Pourtant, notre auteur Guillaume Sorel a choisi la voie de l'irrationnel à savoir celle de l’esprit dans sa cohabitation avec un être surnaturel. On observera également une grande part laissée à son animal favori : le chat qui joue déjà un grand rôle dans sa série Algernon Woodcock ou plus récemment dans Hotel Particulier. Ce félin n’a-t-il pas la réputation de ressentir les choses avant les hommes ? Il a senti la présence du Horla bien avant son maître et a pu par conséquent se mettre à l’abri en fuyant.
J’ai bien aimé cette adaptation en bande dessinée de ce que je considère comme le chef d’œuvre de Maupassant car ce titre allait préfigurer le genre de la science-fiction et du fantastique. On va éprouver toute la solitude du personnage principal, on va suivre ses angoisses jusqu’à son basculement dans une espèce de folie qui le ravage de l’intérieur. De la quiétude, on va passer à l’inquiétude. Du raisonnement logique, on va sombrer dans l’ésotérisme.
Que dire de cette bd ? Le dessin est tout d’abord une pure merveille.
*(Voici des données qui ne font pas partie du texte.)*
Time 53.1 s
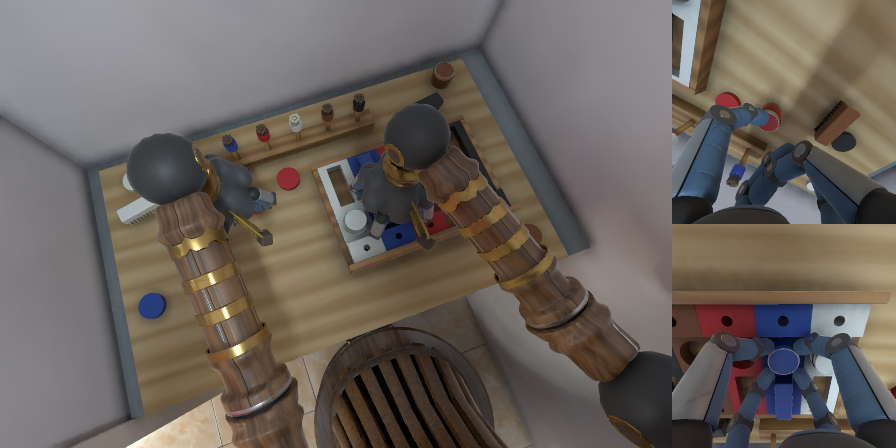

L’auteur est parvenu au sommet de son art. C’est franchement de belles planches à admirer. Je me souviens notamment de l’arrivée royale de ce navire brésilien dans la rade normande. J’ai été littéralement subjugué par le trait ainsi que par les couleurs harmonieuses. La lecture me fut très agréable.
Cette réflexion sur l’irrationnel peut sans doute nous amener à une réponse qui ne sera sans doute pas parfaite. Au-delà de toute pensée torturée, c’est l’œuvre qui nous emporte avec cette atmosphère qui s’alourdit et cette tension croissante jusqu’au final effroyable. On n’oubliera pas de sitôt cette adaptation réussie.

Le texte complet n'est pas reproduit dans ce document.